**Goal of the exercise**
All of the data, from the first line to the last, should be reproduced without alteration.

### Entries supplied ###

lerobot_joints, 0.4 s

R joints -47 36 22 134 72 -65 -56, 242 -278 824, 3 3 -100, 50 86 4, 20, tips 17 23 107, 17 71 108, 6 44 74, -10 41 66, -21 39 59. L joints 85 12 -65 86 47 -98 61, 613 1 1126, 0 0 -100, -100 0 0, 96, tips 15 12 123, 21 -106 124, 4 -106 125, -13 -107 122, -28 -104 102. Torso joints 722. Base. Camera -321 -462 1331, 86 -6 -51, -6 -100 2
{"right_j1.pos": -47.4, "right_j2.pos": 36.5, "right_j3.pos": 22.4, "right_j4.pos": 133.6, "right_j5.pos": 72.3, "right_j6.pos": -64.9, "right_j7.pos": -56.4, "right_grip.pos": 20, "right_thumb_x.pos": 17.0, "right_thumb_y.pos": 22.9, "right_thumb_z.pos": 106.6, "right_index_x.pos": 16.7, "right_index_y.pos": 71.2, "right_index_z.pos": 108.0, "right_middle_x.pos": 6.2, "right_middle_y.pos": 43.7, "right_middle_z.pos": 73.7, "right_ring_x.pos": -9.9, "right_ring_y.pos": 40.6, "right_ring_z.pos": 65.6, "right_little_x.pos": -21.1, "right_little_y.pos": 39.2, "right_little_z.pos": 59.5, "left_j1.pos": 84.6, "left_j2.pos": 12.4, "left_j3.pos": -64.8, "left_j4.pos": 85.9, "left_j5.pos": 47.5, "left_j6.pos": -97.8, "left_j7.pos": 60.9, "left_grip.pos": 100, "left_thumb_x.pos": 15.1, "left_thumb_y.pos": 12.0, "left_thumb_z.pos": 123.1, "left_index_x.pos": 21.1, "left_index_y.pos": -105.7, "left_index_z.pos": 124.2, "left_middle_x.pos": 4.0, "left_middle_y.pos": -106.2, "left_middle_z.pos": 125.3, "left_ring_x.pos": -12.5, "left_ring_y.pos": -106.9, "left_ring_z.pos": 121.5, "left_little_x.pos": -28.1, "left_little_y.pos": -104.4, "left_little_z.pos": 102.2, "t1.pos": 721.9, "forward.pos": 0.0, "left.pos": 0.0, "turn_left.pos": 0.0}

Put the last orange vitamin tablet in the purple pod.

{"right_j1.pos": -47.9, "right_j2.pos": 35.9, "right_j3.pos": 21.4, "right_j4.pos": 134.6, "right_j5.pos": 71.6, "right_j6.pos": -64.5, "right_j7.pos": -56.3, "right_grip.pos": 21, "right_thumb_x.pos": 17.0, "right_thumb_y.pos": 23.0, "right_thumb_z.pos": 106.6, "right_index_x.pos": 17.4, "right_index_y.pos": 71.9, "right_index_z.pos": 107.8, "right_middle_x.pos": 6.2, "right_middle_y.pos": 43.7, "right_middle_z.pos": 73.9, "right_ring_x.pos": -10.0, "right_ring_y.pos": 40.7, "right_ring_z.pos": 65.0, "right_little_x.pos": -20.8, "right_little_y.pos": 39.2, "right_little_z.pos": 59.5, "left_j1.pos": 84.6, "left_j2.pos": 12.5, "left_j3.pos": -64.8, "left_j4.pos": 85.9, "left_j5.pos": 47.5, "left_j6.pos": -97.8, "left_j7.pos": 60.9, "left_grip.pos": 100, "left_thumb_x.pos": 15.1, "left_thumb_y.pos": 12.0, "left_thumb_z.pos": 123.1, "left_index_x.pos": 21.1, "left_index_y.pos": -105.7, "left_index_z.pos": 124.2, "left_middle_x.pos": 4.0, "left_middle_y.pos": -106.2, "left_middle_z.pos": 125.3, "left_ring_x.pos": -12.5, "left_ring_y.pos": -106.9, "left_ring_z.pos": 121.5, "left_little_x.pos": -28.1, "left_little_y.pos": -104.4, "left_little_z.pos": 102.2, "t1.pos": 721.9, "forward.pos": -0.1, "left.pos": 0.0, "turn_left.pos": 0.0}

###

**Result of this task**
lerobot_joints, 0.4 s

R joints -47 36 22 134 72 -65 -56, 242 -278 824, 3 3 -100, 50 86 4, 20, tips 17 23 107, 17 71 108, 6 44 74, -10 41 66, -21 39 59. L joints 85 12 -65 86 47 -98 61, 613 1 1126, 0 0 -100, -100 0 0, 96, tips 15 12 123, 21 -106 124, 4 -106 125, -13 -107 122, -28 -104 102. Torso joints 722. Base. Camera -321 -462 1331, 86 -6 -51, -6 -100 2
{"right_j1.pos": -47.4, "right_j2.pos": 36.5, "right_j3.pos": 22.4, "right_j4.pos": 133.6, "right_j5.pos": 72.3, "right_j6.pos": -64.9, "right_j7.pos": -56.4, "right_grip.pos": 20, "right_thumb_x.pos": 17.0, "right_thumb_y.pos": 22.9, "right_thumb_z.pos": 106.6, "right_index_x.pos": 16.7, "right_index_y.pos": 71.2, "right_index_z.pos": 108.0, "right_middle_x.pos": 6.2, "right_middle_y.pos": 43.7, "right_middle_z.pos": 73.7, "right_ring_x.pos": -9.9, "right_ring_y.pos": 40.6, "right_ring_z.pos": 65.6, "right_little_x.pos": -21.1, "right_little_y.pos": 39.2, "right_little_z.pos": 59.5, "left_j1.pos": 84.6, "left_j2.pos": 12.4, "left_j3.pos": -64.8, "left_j4.pos": 85.9, "left_j5.pos": 47.5, "left_j6.pos": -97.8, "left_j7.pos": 60.9, "left_grip.pos": 100, "left_thumb_x.pos": 15.1, "left_thumb_y.pos": 12.0, "left_thumb_z.pos": 123.1, "left_index_x.pos": 21.1, "left_index_y.pos": -105.7, "left_index_z.pos": 124.2, "left_middle_x.pos": 4.0, "left_middle_y.pos": -106.2, "left_middle_z.pos": 125.3, "left_ring_x.pos": -12.5, "left_ring_y.pos": -106.9, "left_ring_z.pos": 121.5, "left_little_x.pos": -28.1, "left_little_y.pos": -104.4, "left_little_z.pos": 102.2, "t1.pos": 721.9, "forward.pos": 0.0, "left.pos": 0.0, "turn_left.pos": 0.0}

Put the last orange vitamin tablet in the purple pod.

{"right_j1.pos": -47.9, "right_j2.pos": 35.9, "right_j3.pos": 21.4, "right_j4.pos": 134.6, "right_j5.pos": 71.6, "right_j6.pos": -64.5, "right_j7.pos": -56.3, "right_grip.pos": 21, "right_thumb_x.pos": 17.0, "right_thumb_y.pos": 23.0, "right_thumb_z.pos": 106.6, "right_index_x.pos": 17.4, "right_index_y.pos": 71.9, "right_index_z.pos": 107.8, "right_middle_x.pos": 6.2, "right_middle_y.pos": 43.7, "right_middle_z.pos": 73.9, "right_ring_x.pos": -10.0, "right_ring_y.pos": 40.7, "right_ring_z.pos": 65.0, "right_little_x.pos": -20.8, "right_little_y.pos": 39.2, "right_little_z.pos": 59.5, "left_j1.pos": 84.6, "left_j2.pos": 12.5, "left_j3.pos": -64.8, "left_j4.pos": 85.9, "left_j5.pos": 47.5, "left_j6.pos": -97.8, "left_j7.pos": 60.9, "left_grip.pos": 100, "left_thumb_x.pos": 15.1, "left_thumb_y.pos": 12.0, "left_thumb_z.pos": 123.1, "left_index_x.pos": 21.1, "left_index_y.pos": -105.7, "left_index_z.pos": 124.2, "left_middle_x.pos": 4.0, "left_middle_y.pos": -106.2, "left_middle_z.pos": 125.3, "left_ring_x.pos": -12.5, "left_ring_y.pos": -106.9, "left_ring_z.pos": 121.5, "left_little_x.pos": -28.1, "left_little_y.pos": -104.4, "left_little_z.pos": 102.2, "t1.pos": 721.9, "forward.pos": -0.1, "left.pos": 0.0, "turn_left.pos": 0.0}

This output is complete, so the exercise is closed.